I took a shortcut up a one-way street and cut through the library parking lot. I was in front of the Methodist church, right next door to the CVS, when I heard someone call out:
"Hey fatty! Why don't you go eat some chicken?"Two kids whizzed past on bikes - I didn't recognize the voices, but they sounded like boys. I remember my first thought being "Isn't chicken a lean meat?" and I continued on my errand. But once I got back home, I went straight to my bed and sobbed.
It's actually kind of amazing, because this was the first time anyone had ever called me fat or made fun of me for my size, at least to my face.

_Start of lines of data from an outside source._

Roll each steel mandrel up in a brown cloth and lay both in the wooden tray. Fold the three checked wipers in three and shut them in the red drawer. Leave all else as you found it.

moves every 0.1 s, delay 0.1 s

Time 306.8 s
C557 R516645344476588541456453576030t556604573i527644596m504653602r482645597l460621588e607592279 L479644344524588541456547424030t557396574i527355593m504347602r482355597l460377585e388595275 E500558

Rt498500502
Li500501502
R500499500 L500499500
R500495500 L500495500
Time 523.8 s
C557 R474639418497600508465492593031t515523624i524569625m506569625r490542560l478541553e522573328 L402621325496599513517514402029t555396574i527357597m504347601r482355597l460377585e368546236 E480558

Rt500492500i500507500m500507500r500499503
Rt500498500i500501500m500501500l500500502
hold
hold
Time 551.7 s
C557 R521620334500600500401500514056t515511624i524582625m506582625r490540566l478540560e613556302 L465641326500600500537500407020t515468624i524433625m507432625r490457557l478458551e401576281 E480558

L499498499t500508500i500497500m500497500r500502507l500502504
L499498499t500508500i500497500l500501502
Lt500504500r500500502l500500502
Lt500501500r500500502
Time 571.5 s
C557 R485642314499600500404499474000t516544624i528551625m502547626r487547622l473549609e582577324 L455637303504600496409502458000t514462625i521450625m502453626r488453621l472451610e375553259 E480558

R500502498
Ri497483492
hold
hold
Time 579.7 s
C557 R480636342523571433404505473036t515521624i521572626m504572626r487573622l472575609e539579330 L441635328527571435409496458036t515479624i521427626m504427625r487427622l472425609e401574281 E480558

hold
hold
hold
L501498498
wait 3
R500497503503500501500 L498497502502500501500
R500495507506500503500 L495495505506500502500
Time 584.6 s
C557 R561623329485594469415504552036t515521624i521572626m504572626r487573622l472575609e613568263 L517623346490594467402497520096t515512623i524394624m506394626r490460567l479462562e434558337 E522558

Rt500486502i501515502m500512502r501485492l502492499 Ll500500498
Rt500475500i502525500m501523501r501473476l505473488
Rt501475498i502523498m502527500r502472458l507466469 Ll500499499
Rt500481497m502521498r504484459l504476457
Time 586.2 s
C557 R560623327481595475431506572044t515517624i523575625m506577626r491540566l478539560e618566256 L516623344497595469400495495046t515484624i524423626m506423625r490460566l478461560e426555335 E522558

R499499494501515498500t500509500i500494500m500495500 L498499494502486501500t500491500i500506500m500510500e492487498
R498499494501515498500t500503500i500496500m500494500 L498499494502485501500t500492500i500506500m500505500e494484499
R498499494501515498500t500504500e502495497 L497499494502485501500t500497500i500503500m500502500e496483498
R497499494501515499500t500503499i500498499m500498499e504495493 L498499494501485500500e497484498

By the beginning of eighth grade, I was about 235 pounds; by the end of high school, I was just over 300. In the meantime, my personality changed quite a bit - I was still very academically minded, but I also had a seemingly permanent attitude problem. I guess I figured that if people were going to hate me, I'd give them a reason. When they're slinging insults, "fat" is usually the first thing that rolls of their tongues. I decided "bitch" was better, and I made sure I deserved it.
Behind the tough exterior, though, was a very weak little kid. I was obsessed with what everyone else thought of me. It would have been so easy to go for walks around the block or down to the marina, but I was so scared of someone else yelling at me from a bike, a car, their yard. At first I started walking around my backyard, doing laps of the fence around the pool - after about a week, the grass was packed down in an obvious path. Eventually, though, I gave up entirely and just sat at home, my problem worsening.
Every now and then, I feel reminders of the terrified kid that I once was. At the gym, I always pick the machines closest to walls or corners. On the bus or the train, I turn up my iPod and pretend that the music is the only sound, because I automatically assume every whisper is a comment about me.

David Sedaris describes 12-year-old males as "a demographic group second-to-none in terms of cruelty." It's hard to accept as an adult that such strong fears are based on nine words shouted by a couple of immature young boys, kids who undoubtedly never thought for another second about the exchange. I'll never be able to completely forget what they said, but I can try to use it for motivation instead of allowing myself to be paralyzed by fear.
1 comment:
I too remember the first time I was ever picked on for my weight. It was in middle school gym class. The kicker is, the person that did the bullying was probably only about 10lbs lighter than me. I often wondered if she picked on me as a defense mechanism for being picked on herself.